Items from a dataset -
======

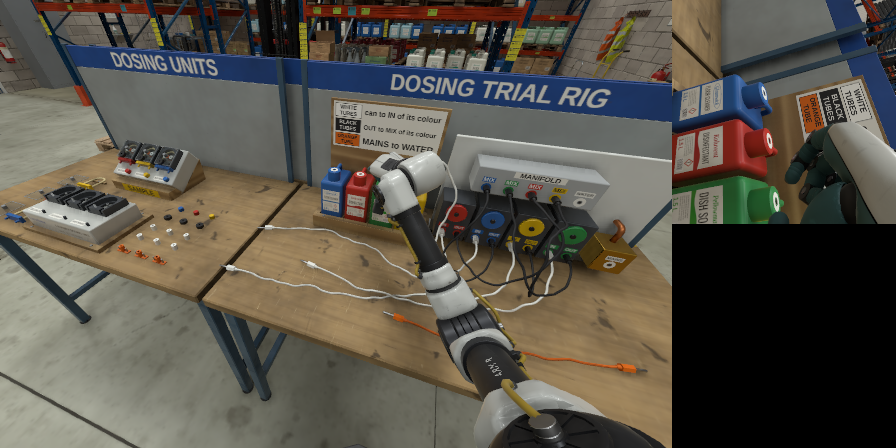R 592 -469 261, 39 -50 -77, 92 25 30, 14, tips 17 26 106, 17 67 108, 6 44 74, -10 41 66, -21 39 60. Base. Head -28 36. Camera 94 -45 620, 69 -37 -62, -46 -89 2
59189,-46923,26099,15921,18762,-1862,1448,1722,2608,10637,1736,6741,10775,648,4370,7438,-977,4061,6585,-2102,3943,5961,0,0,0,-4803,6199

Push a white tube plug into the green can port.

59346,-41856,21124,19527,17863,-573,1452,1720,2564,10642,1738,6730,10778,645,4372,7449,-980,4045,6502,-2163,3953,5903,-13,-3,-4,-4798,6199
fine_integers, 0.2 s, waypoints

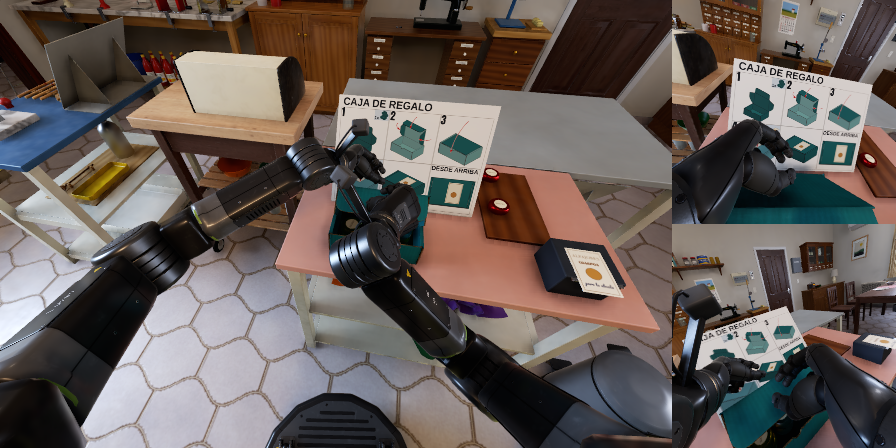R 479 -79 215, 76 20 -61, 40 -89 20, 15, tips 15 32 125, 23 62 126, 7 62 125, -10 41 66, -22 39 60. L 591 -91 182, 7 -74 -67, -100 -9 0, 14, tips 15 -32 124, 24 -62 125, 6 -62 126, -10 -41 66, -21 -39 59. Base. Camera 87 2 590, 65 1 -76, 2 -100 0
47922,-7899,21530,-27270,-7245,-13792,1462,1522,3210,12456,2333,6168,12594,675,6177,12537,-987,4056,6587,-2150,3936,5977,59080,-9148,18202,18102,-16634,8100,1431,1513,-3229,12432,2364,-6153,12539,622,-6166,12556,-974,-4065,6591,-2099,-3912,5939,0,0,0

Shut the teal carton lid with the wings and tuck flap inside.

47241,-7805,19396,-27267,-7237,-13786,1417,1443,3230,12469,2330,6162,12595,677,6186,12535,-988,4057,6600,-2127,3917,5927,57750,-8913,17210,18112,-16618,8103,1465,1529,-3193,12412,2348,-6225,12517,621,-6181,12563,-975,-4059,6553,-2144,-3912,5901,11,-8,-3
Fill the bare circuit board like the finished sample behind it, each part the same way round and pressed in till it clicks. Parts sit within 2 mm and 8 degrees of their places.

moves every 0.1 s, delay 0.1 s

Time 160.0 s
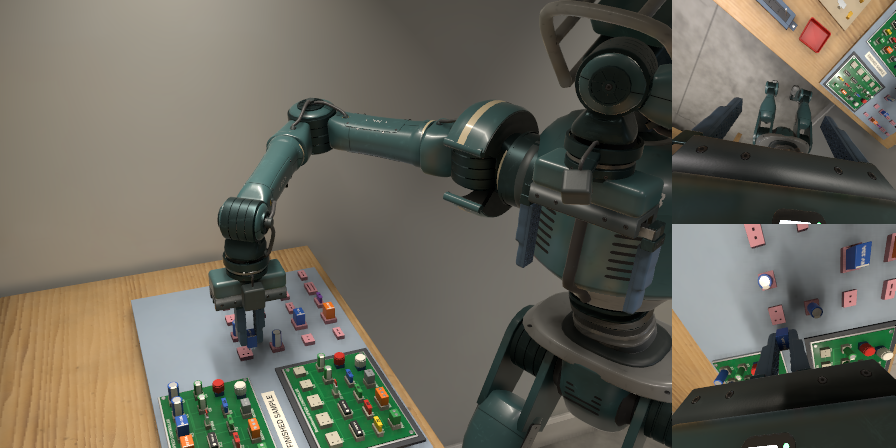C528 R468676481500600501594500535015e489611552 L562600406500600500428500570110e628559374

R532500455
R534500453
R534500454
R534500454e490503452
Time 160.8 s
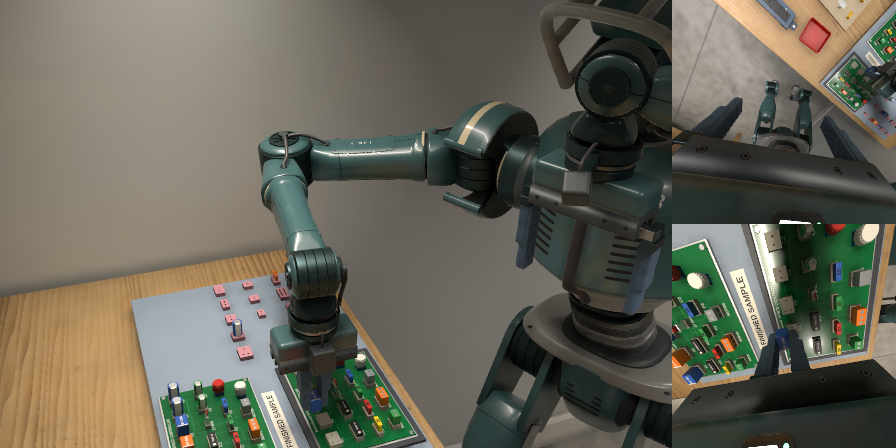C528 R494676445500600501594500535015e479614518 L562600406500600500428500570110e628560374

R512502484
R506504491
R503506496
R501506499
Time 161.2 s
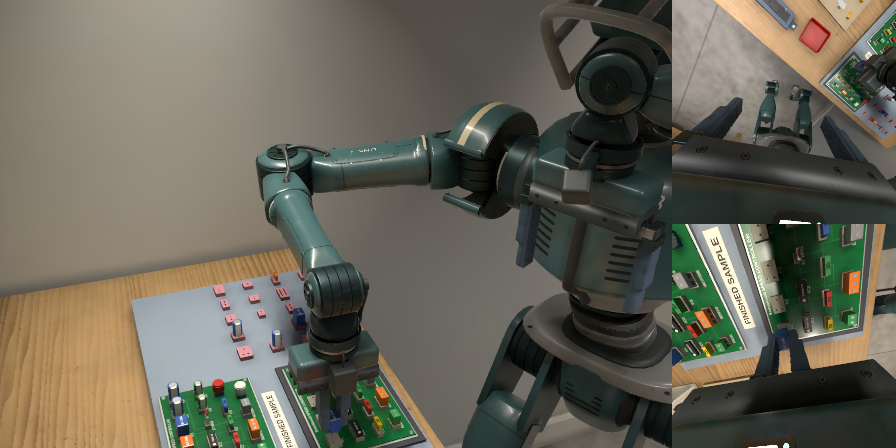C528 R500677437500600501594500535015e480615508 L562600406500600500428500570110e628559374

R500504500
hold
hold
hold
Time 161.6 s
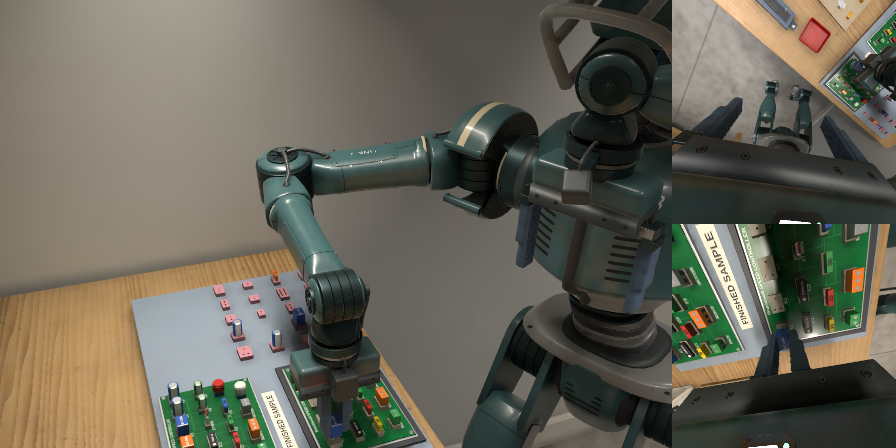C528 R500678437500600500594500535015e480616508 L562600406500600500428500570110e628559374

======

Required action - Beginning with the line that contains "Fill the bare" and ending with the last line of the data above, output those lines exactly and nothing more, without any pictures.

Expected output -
Fill the bare circuit board like the finished sample behind it, each part the same way round and pressed in till it clicks. Parts sit within 2 mm and 8 degrees of their places.

moves every 0.1 s, delay 0.1 s

Time 160.0 s
C528 R468676481500600501594500535015e489611552 L562600406500600500428500570110e628559374

R532500455
R534500453
R534500454
R534500454e490503452
Time 160.8 s
C528 R494676445500600501594500535015e479614518 L562600406500600500428500570110e628560374

R512502484
R506504491
R503506496
R501506499
Time 161.2 s
C528 R500677437500600501594500535015e480615508 L562600406500600500428500570110e628559374

R500504500
hold
hold
hold
Time 161.6 s
C528 R500678437500600500594500535015e480616508 L562600406500600500428500570110e628559374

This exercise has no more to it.